Fig 1. Schematic representation of the activation of the stress response in skeletal muscle
Considerable data has been presented concerning the possibility that oxidative processes play important roles in the pathogenesis of many common disorders such as coronary heart disease and some cancers, in addition to a fundamental role in the ageing process.
Several theories of ageing have been proposed, but new techniques including molecular genetics and intervention studies in model organisms strongly support a role for reactive oxygen species and the stress response in modulation of the ageing process.
The Free Radical Theory of Ageing was first described by Harman (1956), and there now is considerable evidence that an accumulation of oxidative damage to lipids, proteins and DNA occurs in tissues of aged mammals, including skeletal muscle.

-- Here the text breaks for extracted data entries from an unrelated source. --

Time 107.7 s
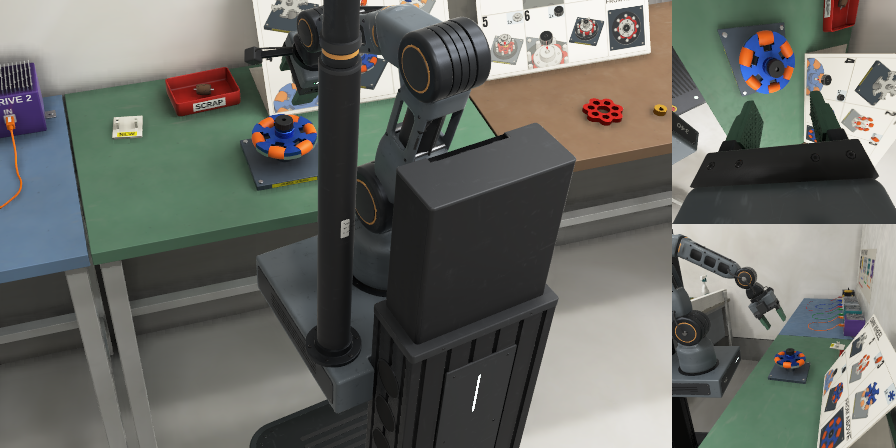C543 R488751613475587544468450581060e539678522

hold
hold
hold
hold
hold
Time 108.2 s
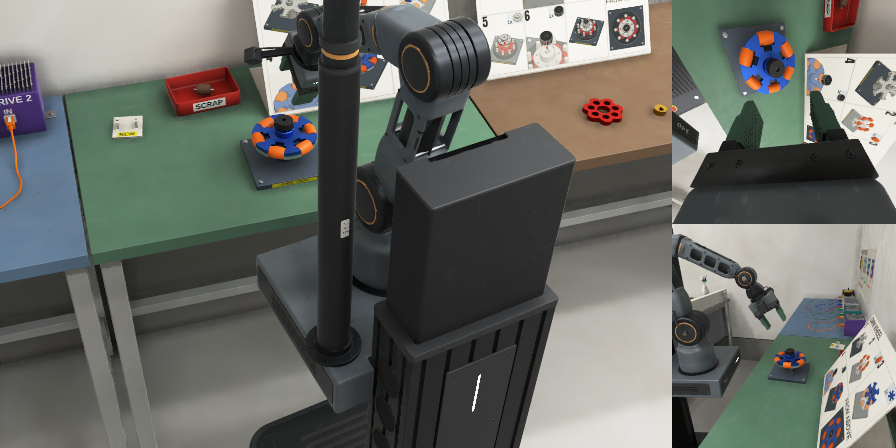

Recent transgenic and pharmacological interventions, which reduce oxidant damage to cells in model systems, appear to confirm the importance of this mechanism.
Transgenic approaches with genes such as superoxide dismutase and catalase involved in detoxifying superoxide and hydrogen peroxide in the mitochondria and cytosol and pharmacological approaches using mimetics of these antioxidant enzymes have shown that the endogenous production of ROS by normal physiological processes is a major limit to lifespan.
Stress (or heat shock) proteins are an important part of the cellular responses to free radicals and overexpression of specific HSPs protects cells against free radical-mediated pathology.
Lithgow and colleagues have demonstrated that these proteins play an important role in regulation of the ageing process in the model organism, Caenorhabditis elegans.
They reported that all naturally occurring mutants that demonstrate increased longevity also showed increased resistance to stress and analysis of these C. elegans mutants indicate that a proportion have an accumulation of HSPs.
These data, therefore, suggest that factors which modify oxidative stress or the response of the cell to oxidative stress may play a major role in modulating the ageing process and hence be important in maintenance of muscle function in skeletal muscle of aged individuals.
In summary, there is now considerable evidence that an increased production of free radicals plays a major role in activation of adaptive responses in skeletal muscle.
The production of free radicals is modified somewhat in muscle from older individuals and new evidence is emerging to suggest that the ability of muscle from older individuals to respond to stress is blunted.
It may be that the balance between pro-oxidant production and ability to mount a successful adaptive response is crucial in the ability of muscles to recover from damage and the changes in redox state of the muscle cells results in a vicious circle of events which result in development of the functional deficits which occur in our muscles as we age.